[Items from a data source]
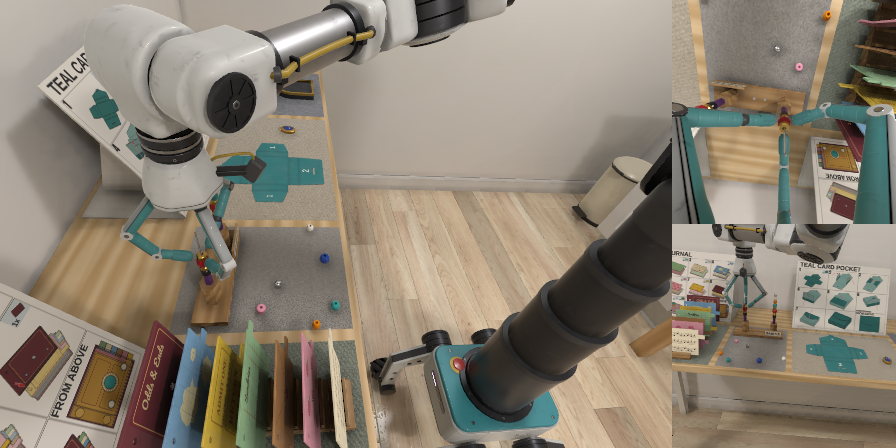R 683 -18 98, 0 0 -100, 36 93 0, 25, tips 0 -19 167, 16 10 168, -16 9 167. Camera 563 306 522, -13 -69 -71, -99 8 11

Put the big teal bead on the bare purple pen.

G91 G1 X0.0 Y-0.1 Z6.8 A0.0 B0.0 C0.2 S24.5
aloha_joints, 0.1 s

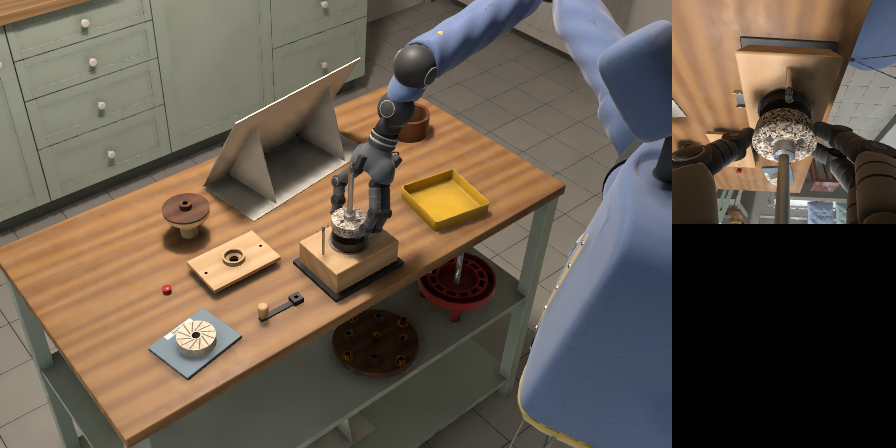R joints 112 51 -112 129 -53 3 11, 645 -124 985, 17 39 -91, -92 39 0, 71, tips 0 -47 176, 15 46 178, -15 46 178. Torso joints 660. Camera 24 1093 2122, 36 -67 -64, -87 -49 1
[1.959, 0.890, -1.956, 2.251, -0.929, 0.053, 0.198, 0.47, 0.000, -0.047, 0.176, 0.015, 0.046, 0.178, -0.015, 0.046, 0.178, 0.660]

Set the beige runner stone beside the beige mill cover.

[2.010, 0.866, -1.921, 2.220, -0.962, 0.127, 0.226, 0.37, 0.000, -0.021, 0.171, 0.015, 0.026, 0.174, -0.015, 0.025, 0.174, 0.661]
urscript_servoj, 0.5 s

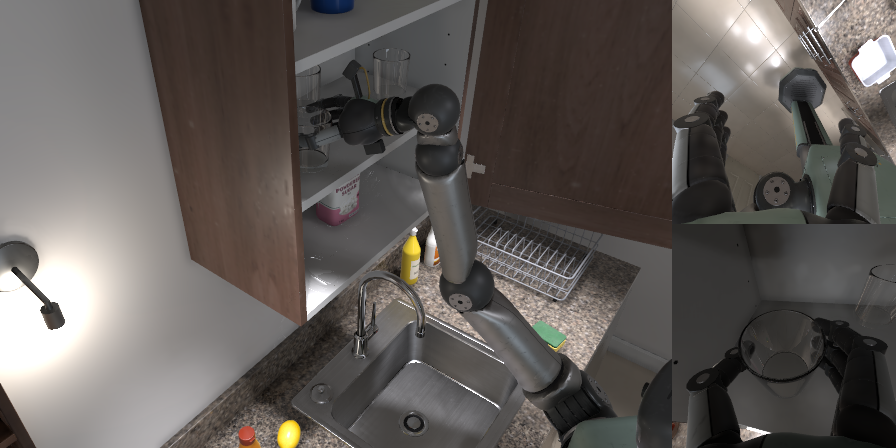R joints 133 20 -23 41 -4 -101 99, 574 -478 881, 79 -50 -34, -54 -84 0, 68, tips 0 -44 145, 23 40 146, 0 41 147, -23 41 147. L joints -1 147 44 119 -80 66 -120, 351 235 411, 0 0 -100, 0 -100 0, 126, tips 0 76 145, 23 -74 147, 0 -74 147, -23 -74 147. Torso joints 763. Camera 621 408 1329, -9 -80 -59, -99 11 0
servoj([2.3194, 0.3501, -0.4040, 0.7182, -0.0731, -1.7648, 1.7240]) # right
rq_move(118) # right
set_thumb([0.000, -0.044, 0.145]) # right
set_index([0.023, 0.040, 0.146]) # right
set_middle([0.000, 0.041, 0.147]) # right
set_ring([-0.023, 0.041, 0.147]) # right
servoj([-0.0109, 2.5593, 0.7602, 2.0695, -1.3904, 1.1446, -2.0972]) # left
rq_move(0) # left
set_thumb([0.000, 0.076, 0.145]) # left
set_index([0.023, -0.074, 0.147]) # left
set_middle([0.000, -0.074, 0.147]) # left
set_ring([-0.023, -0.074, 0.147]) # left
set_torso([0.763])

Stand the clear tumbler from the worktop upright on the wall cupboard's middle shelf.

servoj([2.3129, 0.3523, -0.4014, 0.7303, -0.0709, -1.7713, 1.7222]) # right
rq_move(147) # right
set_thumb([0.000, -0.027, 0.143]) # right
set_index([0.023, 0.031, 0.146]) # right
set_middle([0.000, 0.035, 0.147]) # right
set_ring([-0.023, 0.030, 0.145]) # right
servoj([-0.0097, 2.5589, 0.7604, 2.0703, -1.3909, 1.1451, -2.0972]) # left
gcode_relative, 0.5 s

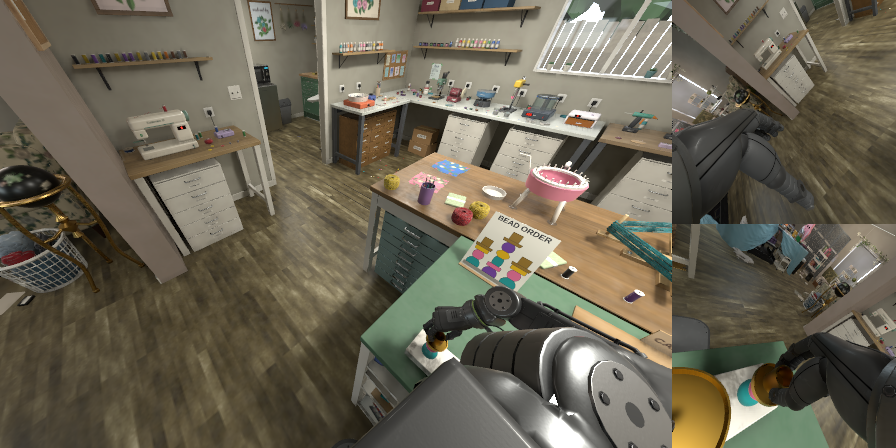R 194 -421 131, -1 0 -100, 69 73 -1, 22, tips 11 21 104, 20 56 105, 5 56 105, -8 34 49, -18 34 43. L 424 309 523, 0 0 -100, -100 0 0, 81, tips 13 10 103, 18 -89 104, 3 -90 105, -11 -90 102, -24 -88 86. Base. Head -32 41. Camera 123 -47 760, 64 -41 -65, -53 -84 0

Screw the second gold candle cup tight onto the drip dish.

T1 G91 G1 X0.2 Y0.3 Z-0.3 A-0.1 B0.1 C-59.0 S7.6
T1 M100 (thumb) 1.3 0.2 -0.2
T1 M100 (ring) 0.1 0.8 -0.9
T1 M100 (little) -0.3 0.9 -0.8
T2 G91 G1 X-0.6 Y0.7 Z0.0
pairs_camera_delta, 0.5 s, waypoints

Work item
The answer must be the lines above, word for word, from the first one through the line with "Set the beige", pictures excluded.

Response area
R 683 -18 98, 0 0 -100, 36 93 0, 25, tips 0 -19 167, 16 10 168, -16 9 167. Camera 563 306 522, -13 -69 -71, -99 8 11

Put the big teal bead on the bare purple pen.

G91 G1 X0.0 Y-0.1 Z6.8 A0.0 B0.0 C0.2 S24.5
aloha_joints, 0.1 s

R joints 112 51 -112 129 -53 3 11, 645 -124 985, 17 39 -91, -92 39 0, 71, tips 0 -47 176, 15 46 178, -15 46 178. Torso joints 660. Camera 24 1093 2122, 36 -67 -64, -87 -49 1
[1.959, 0.890, -1.956, 2.251, -0.929, 0.053, 0.198, 0.47, 0.000, -0.047, 0.176, 0.015, 0.046, 0.178, -0.015, 0.046, 0.178, 0.660]

Set the beige runner stone beside the beige mill cover.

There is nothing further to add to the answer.